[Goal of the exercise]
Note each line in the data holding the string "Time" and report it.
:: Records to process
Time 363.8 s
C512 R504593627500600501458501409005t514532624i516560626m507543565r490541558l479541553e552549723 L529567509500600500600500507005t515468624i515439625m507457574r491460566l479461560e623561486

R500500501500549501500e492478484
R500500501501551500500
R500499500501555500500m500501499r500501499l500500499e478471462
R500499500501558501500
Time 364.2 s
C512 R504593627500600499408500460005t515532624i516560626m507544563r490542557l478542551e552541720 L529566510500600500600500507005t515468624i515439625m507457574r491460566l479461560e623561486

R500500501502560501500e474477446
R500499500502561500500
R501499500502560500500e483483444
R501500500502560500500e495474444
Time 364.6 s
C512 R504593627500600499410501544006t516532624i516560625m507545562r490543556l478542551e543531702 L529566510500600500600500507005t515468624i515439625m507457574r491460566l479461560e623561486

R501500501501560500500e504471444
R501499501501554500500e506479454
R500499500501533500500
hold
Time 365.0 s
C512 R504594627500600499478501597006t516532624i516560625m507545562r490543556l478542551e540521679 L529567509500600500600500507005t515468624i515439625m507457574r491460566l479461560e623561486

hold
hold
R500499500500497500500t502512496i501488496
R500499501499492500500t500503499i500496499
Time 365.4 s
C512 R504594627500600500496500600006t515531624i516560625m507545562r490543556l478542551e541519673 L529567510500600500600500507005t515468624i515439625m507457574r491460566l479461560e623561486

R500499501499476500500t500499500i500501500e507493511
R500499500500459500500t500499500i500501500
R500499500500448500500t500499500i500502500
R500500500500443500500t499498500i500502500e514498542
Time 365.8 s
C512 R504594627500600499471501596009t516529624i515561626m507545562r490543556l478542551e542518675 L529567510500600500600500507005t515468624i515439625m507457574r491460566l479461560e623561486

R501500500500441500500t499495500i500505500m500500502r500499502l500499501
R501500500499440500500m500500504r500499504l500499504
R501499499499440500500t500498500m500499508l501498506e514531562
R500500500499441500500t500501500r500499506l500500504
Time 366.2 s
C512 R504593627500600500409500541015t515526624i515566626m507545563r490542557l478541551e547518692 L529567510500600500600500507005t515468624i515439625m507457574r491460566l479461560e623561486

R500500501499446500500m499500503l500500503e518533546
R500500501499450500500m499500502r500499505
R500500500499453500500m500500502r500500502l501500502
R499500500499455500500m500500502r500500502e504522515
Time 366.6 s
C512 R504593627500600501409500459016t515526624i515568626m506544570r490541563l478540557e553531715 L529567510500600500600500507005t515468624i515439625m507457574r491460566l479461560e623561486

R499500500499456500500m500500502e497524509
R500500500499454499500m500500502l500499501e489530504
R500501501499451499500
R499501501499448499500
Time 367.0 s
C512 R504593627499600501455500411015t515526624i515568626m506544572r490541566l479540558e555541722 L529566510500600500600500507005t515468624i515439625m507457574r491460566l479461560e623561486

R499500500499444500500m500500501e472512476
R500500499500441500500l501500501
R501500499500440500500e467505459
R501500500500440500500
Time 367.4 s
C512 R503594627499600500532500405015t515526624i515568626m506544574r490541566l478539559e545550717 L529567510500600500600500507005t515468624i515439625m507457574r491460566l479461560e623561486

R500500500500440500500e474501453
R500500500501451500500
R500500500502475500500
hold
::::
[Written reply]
Time 363.8 s
Time 364.2 s
Time 364.6 s
Time 365.0 s
Time 365.4 s
Time 365.8 s
Time 366.2 s
Time 366.6 s
Time 367.0 s
Time 367.4 s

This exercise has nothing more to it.